The bootstrap result tells us that there is strong evidence that 7-day retention is higher when the gate is at level 30 than when it is at level 40. The conclusion is: If we want to keep retention high — both 1-day and 7-day retention — we should not move the gate from level 30 to level 40. There are, of course, other metrics we could look at, like the number of game rounds played or how much in-game purchases are made by the two AB-groups. But retention is one of the most important metrics. If we don’t retain our player base, it doesn’t matter how much money they spend in-game.
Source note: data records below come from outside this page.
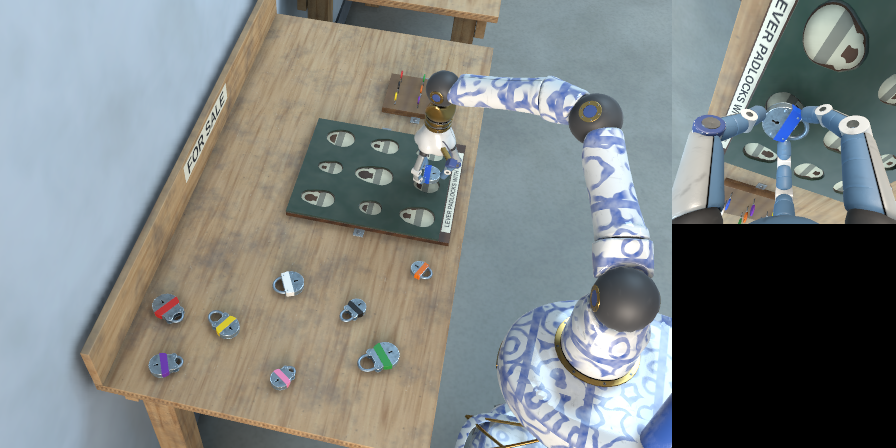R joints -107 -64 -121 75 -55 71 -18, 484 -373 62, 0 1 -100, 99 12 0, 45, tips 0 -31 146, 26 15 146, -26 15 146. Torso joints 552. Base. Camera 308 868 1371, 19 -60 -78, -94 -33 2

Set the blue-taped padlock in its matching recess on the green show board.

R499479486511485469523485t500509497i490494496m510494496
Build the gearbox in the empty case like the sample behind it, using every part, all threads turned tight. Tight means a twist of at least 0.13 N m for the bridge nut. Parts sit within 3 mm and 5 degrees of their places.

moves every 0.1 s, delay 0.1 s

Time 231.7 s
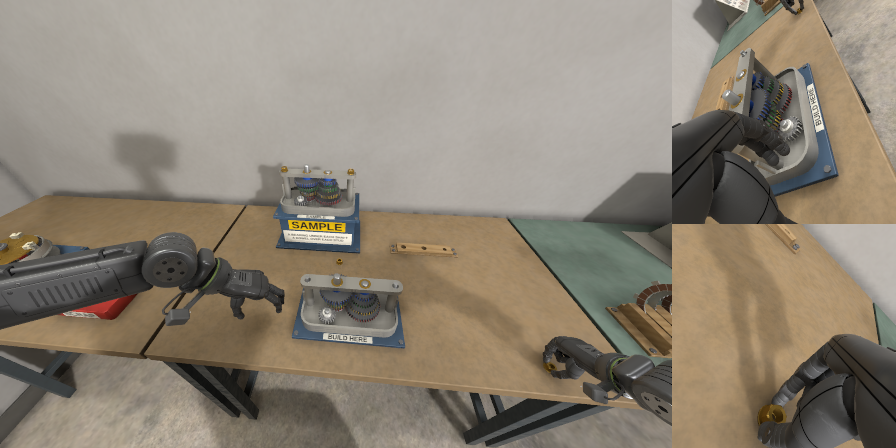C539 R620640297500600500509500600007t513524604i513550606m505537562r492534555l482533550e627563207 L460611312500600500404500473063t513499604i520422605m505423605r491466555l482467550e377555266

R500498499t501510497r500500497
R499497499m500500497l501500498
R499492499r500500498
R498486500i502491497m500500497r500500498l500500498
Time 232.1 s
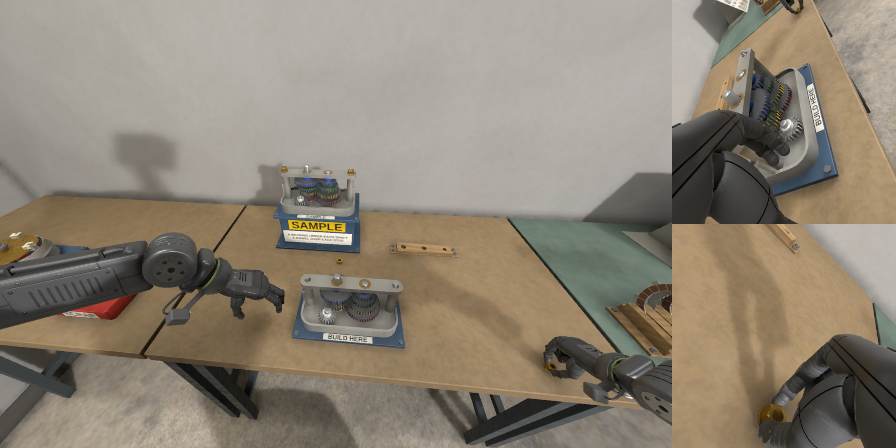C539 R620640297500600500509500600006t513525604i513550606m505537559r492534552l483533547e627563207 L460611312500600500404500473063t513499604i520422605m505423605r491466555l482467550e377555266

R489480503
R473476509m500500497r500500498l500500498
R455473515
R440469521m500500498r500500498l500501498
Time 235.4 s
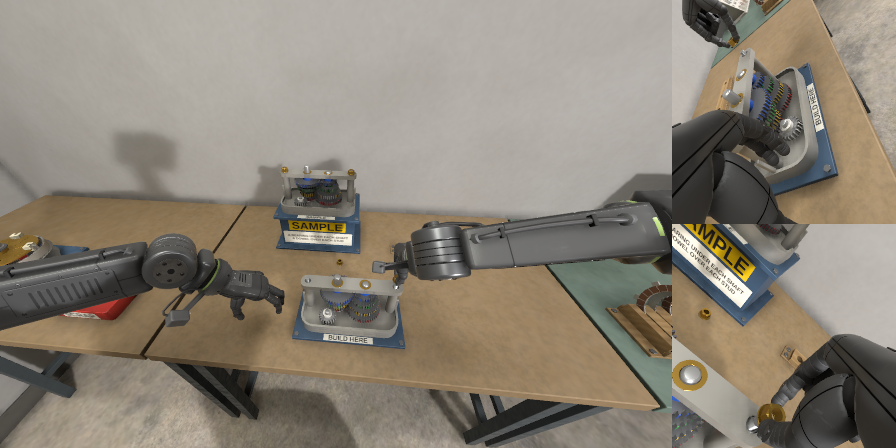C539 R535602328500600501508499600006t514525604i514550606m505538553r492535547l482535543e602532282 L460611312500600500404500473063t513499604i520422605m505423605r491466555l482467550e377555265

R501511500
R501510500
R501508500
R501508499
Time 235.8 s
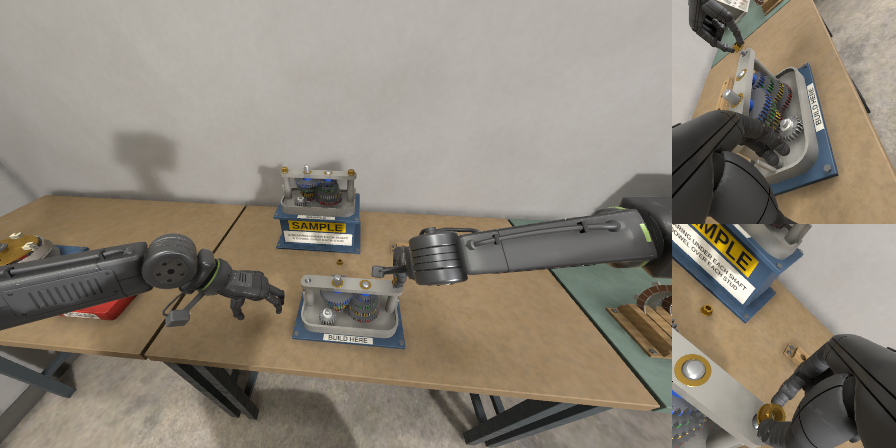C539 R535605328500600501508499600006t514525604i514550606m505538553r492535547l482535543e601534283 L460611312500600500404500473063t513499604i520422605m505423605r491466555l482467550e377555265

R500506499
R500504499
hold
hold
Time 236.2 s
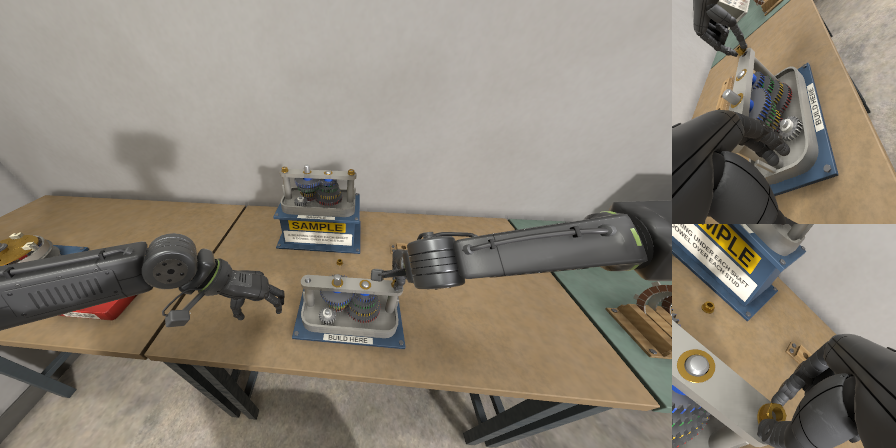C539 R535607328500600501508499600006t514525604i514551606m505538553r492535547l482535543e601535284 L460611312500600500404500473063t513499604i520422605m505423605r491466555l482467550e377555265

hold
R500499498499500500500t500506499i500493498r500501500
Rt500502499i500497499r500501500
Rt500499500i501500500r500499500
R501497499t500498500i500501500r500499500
So, why is retention higher when the gate is positioned earlier? One could expect the opposite: The later the obstacle, the longer people are going to engage with the game. But this is not what the data tells us. The theory of hedonic adaptation can give one explanation for this. In short, hedonic adaptation is the tendency for people to get less and less enjoyment out of a fun activity over time if that activity is undertaken continuously. By forcing players to take a break when they reach a gate, their enjoyment of the game is prolonged. But when the gate is moved to level 40, fewer players make it far enough, and they are more likely to quit the game because they simply got bored of it.